OpenAI's subscription dashboard shows a tidy usage bar with a percentage—but it won't tell you how many tokens you actually sent, or what that translates to in spend. For anyone running Codex-heavy sessions day after day, that's a visibility gap. This note walks through the setup I use to get approximate daily and monthly numbers with ccusage.

Why I needed more than the percentage bar

The dashboard is reassuring when you just want to know you haven't burned through your allowance, but it doesn't help with:

  • Budgeting and forecasting: knowing whether this month looks heavier than last month.
  • Per-project breakdowns: seeing which repositories or tasks drive most usage.
  • Understanding patterns: spotting which days are Codex-heavy versus manual-heavy.

I wanted a CLI that could read my local logs and surface basic analytics without uploading data anywhere. That's where ccusage fits in.

What ccusage actually does

ccusage is a privacy-focused CLI that reads JSONL logs and turns them into tables or JSON output. It's not an official billing tool, so the cost numbers are estimates based on model pricing—close enough for planning, but not a substitute for your actual invoice.

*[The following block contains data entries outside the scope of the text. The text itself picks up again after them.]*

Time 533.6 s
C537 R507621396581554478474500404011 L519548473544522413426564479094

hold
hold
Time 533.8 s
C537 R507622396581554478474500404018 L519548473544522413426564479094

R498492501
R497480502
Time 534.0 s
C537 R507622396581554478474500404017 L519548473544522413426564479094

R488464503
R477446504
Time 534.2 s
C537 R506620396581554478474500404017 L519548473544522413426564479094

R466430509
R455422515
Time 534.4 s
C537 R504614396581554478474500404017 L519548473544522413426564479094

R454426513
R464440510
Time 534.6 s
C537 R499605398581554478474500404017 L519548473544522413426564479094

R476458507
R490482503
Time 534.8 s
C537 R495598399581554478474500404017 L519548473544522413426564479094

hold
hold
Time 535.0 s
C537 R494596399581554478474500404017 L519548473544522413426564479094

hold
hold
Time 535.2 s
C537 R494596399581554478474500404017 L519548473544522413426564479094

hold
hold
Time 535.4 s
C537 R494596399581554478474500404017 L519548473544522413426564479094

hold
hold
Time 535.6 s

The package I use is @ccusage/codex, which is tailored for Codex logs. It runs locally, nothing leaves your machine.

Installation on WSL

My setup lives in WSL, so steps are straightforward:

  1. Start WSL and confirm you're in the right shell.
  2. Check Node version with node -v—anything reasonably recent works.
  3. Install globally with npm i -g @ccusage/codex.

After that, the ccusage-codex command is available anywhere.

Daily and monthly views

For day-to-day checks, I run:

ccusage-codex daily

This shows a clean table with token counts, cache reads, reasoning tokens, and an estimated cost for the current day.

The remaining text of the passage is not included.